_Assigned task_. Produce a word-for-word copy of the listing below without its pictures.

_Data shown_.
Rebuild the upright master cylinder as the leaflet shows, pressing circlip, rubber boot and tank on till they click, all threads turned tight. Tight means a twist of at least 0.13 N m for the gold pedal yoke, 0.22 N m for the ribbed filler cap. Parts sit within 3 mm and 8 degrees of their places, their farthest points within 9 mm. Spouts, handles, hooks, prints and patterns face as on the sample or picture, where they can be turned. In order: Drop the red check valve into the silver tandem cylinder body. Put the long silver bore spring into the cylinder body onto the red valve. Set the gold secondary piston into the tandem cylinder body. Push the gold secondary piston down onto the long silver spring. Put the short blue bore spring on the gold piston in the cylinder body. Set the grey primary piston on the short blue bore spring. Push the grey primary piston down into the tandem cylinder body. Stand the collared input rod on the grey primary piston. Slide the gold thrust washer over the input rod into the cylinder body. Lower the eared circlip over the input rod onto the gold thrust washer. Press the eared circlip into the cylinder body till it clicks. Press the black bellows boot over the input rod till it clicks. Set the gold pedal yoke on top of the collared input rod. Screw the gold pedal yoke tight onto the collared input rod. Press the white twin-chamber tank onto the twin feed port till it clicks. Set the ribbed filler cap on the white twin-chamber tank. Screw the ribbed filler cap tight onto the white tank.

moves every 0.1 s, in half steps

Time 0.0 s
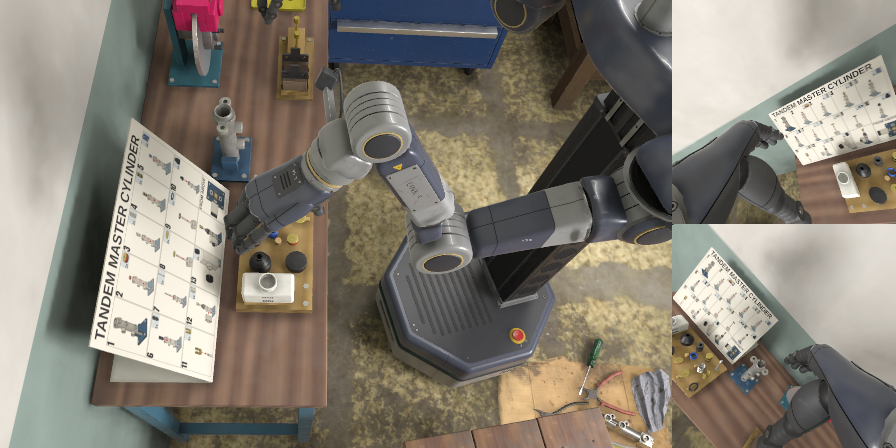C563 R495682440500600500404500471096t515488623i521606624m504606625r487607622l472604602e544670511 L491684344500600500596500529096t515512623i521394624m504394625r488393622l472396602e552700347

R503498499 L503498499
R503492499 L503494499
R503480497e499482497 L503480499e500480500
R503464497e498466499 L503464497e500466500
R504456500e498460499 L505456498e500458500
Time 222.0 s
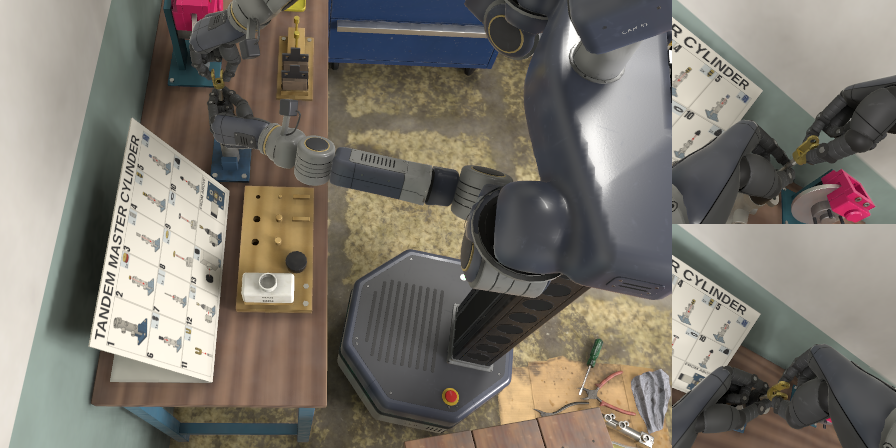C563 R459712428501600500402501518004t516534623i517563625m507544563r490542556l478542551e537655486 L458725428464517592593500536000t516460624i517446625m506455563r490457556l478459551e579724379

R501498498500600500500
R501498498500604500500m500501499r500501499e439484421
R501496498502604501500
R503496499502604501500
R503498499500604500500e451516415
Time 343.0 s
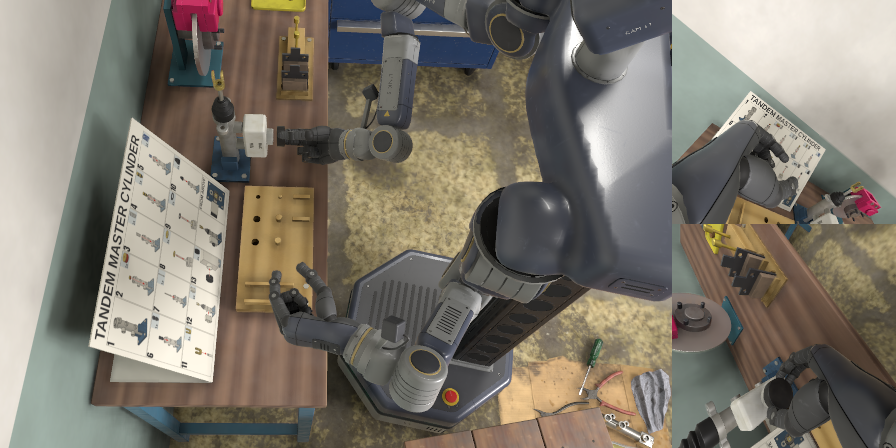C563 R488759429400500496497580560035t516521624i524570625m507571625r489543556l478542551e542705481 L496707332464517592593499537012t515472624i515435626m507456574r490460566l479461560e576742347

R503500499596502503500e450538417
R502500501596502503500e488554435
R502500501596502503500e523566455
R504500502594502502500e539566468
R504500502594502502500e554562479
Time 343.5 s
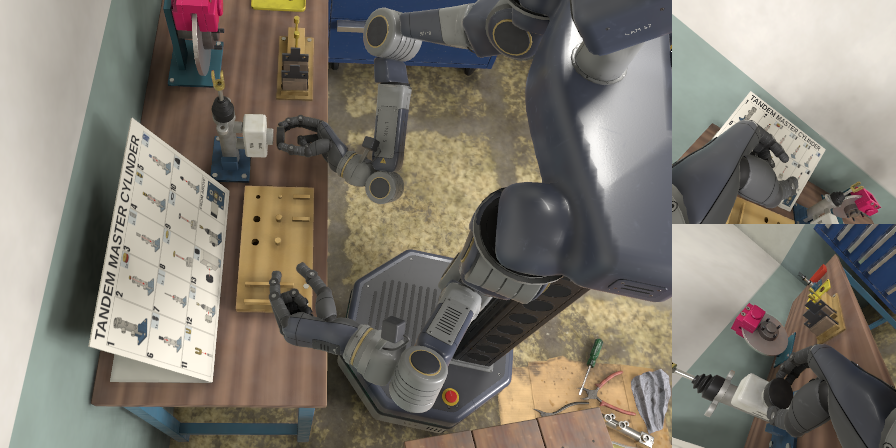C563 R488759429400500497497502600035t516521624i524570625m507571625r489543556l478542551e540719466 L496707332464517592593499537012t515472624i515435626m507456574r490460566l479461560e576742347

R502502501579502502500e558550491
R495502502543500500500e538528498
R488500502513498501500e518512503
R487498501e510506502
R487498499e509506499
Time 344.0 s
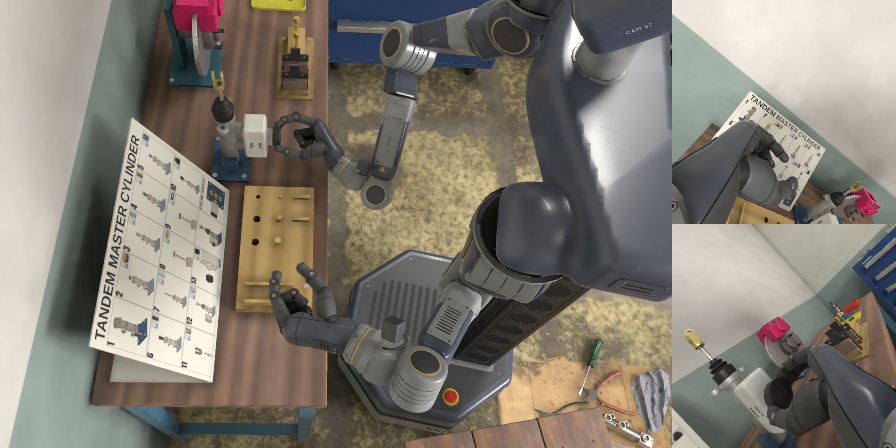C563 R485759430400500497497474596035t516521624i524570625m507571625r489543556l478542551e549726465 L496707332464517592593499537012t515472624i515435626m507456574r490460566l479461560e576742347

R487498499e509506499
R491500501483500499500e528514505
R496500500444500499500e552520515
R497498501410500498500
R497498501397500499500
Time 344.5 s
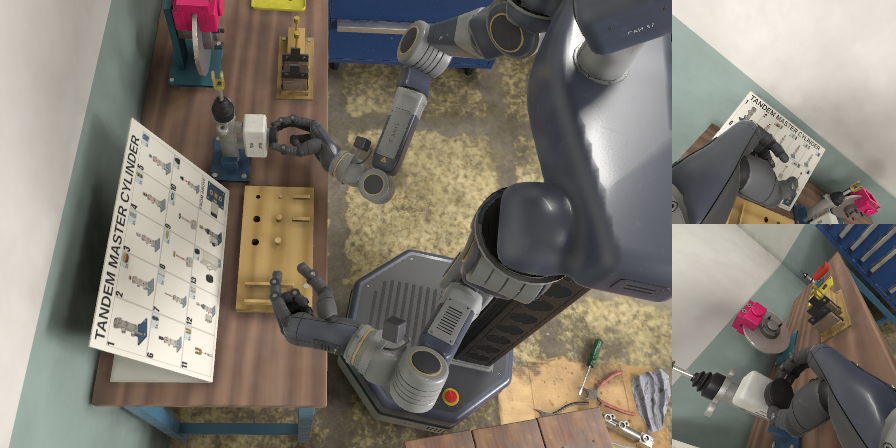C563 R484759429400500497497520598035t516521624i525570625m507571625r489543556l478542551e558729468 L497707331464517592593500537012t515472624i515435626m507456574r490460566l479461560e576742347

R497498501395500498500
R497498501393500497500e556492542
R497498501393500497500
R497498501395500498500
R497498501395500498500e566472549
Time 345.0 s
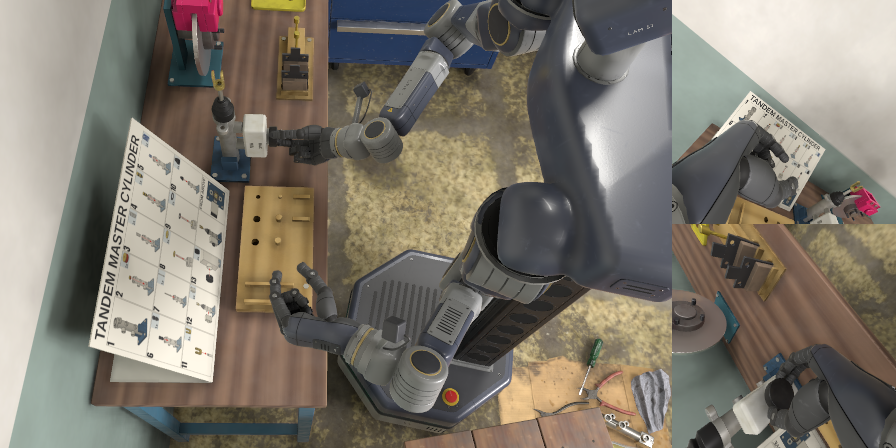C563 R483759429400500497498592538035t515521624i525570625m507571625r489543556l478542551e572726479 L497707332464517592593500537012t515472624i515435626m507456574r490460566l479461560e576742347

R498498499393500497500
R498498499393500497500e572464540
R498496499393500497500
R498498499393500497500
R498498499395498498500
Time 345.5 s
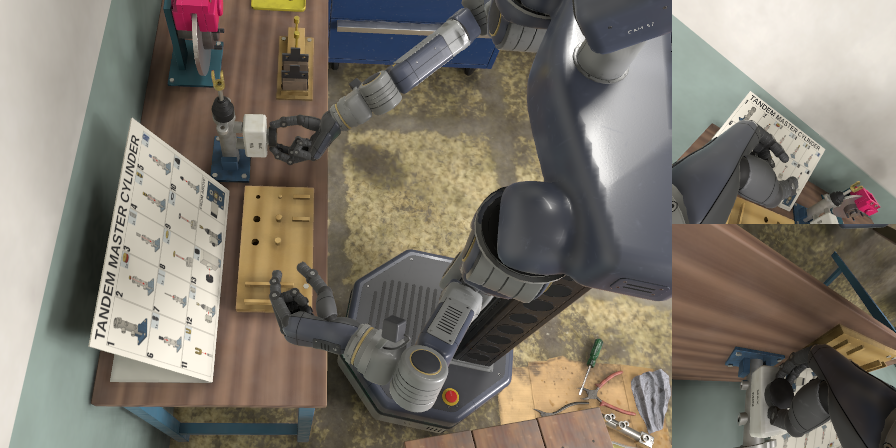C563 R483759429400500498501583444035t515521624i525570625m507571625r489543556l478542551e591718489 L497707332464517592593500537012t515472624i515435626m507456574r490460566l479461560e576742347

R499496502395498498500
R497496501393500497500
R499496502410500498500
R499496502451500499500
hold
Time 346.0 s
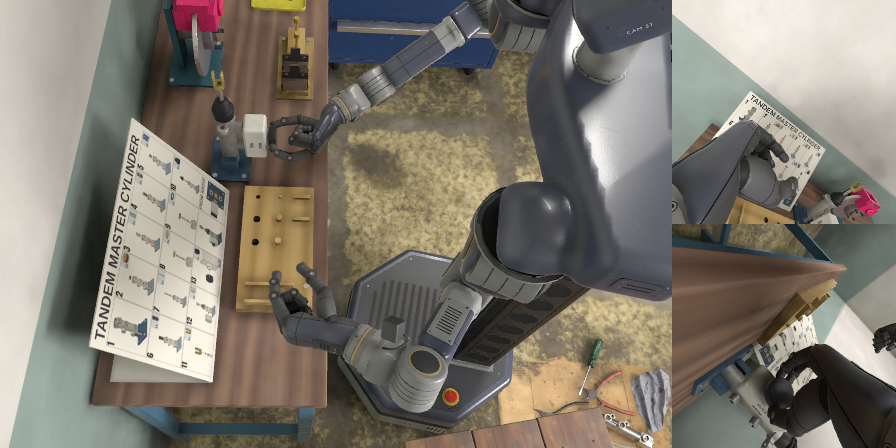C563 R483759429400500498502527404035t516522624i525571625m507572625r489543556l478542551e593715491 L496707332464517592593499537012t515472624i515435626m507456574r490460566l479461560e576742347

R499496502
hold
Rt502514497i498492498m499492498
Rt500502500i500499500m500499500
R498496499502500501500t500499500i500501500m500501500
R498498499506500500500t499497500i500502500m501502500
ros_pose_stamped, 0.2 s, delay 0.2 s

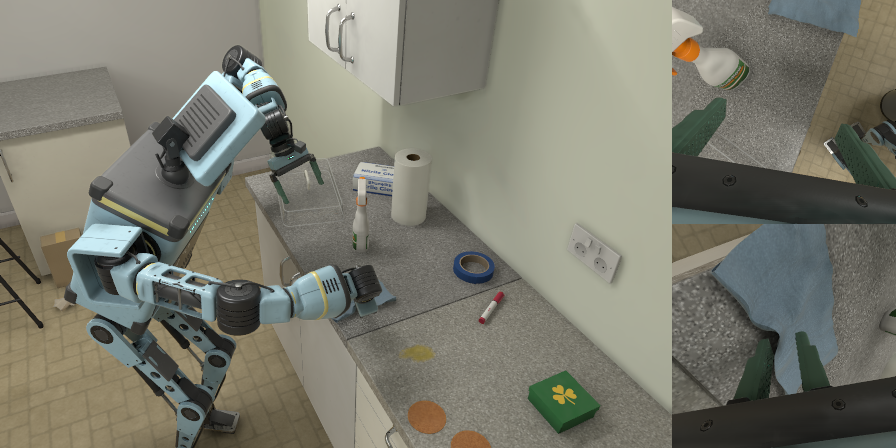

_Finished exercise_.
Rebuild the upright master cylinder as the leaflet shows, pressing circlip, rubber boot and tank on till they click, all threads turned tight. Tight means a twist of at least 0.13 N m for the gold pedal yoke, 0.22 N m for the ribbed filler cap. Parts sit within 3 mm and 8 degrees of their places, their farthest points within 9 mm. Spouts, handles, hooks, prints and patterns face as on the sample or picture, where they can be turned. In order: Drop the red check valve into the silver tandem cylinder body. Put the long silver bore spring into the cylinder body onto the red valve. Set the gold secondary piston into the tandem cylinder body. Push the gold secondary piston down onto the long silver spring. Put the short blue bore spring on the gold piston in the cylinder body. Set the grey primary piston on the short blue bore spring. Push the grey primary piston down into the tandem cylinder body. Stand the collared input rod on the grey primary piston. Slide the gold thrust washer over the input rod into the cylinder body. Lower the eared circlip over the input rod onto the gold thrust washer. Press the eared circlip into the cylinder body till it clicks. Press the black bellows boot over the input rod till it clicks. Set the gold pedal yoke on top of the collared input rod. Screw the gold pedal yoke tight onto the collared input rod. Press the white twin-chamber tank onto the twin feed port till it clicks. Set the ribbed filler cap on the white twin-chamber tank. Screw the ribbed filler cap tight onto the white tank.

moves every 0.1 s, in half steps

Time 0.0 s
C563 R495682440500600500404500471096t515488623i521606624m504606625r487607622l472604602e544670511 L491684344500600500596500529096t515512623i521394624m504394625r488393622l472396602e552700347

R503498499 L503498499
R503492499 L503494499
R503480497e499482497 L503480499e500480500
R503464497e498466499 L503464497e500466500
R504456500e498460499 L505456498e500458500
Time 222.0 s
C563 R459712428501600500402501518004t516534623i517563625m507544563r490542556l478542551e537655486 L458725428464517592593500536000t516460624i517446625m506455563r490457556l478459551e579724379

R501498498500600500500
R501498498500604500500m500501499r500501499e439484421
R501496498502604501500
R503496499502604501500
R503498499500604500500e451516415
Time 343.0 s
C563 R488759429400500496497580560035t516521624i524570625m507571625r489543556l478542551e542705481 L496707332464517592593499537012t515472624i515435626m507456574r490460566l479461560e576742347

R503500499596502503500e450538417
R502500501596502503500e488554435
R502500501596502503500e523566455
R504500502594502502500e539566468
R504500502594502502500e554562479
Time 343.5 s
C563 R488759429400500497497502600035t516521624i524570625m507571625r489543556l478542551e540719466 L496707332464517592593499537012t515472624i515435626m507456574r490460566l479461560e576742347

R502502501579502502500e558550491
R495502502543500500500e538528498
R488500502513498501500e518512503
R487498501e510506502
R487498499e509506499
Time 344.0 s
C563 R485759430400500497497474596035t516521624i524570625m507571625r489543556l478542551e549726465 L496707332464517592593499537012t515472624i515435626m507456574r490460566l479461560e576742347

R487498499e509506499
R491500501483500499500e528514505
R496500500444500499500e552520515
R497498501410500498500
R497498501397500499500
Time 344.5 s
C563 R484759429400500497497520598035t516521624i525570625m507571625r489543556l478542551e558729468 L497707331464517592593500537012t515472624i515435626m507456574r490460566l479461560e576742347

R497498501395500498500
R497498501393500497500e556492542
R497498501393500497500
R497498501395500498500
R497498501395500498500e566472549
Time 345.0 s
C563 R483759429400500497498592538035t515521624i525570625m507571625r489543556l478542551e572726479 L497707332464517592593500537012t515472624i515435626m507456574r490460566l479461560e576742347

R498498499393500497500
R498498499393500497500e572464540
R498496499393500497500
R498498499393500497500
R498498499395498498500
Time 345.5 s
C563 R483759429400500498501583444035t515521624i525570625m507571625r489543556l478542551e591718489 L497707332464517592593500537012t515472624i515435626m507456574r490460566l479461560e576742347

R499496502395498498500
R497496501393500497500
R499496502410500498500
R499496502451500499500
hold
Time 346.0 s
C563 R483759429400500498502527404035t516522624i525571625m507572625r489543556l478542551e593715491 L496707332464517592593499537012t515472624i515435626m507456574r490460566l479461560e576742347

R499496502
hold
Rt502514497i498492498m499492498
Rt500502500i500499500m500499500
R498496499502500501500t500499500i500501500m500501500
R498498499506500500500t499497500i500502500m501502500
ros_pose_stamped, 0.2 s, delay 0.2 s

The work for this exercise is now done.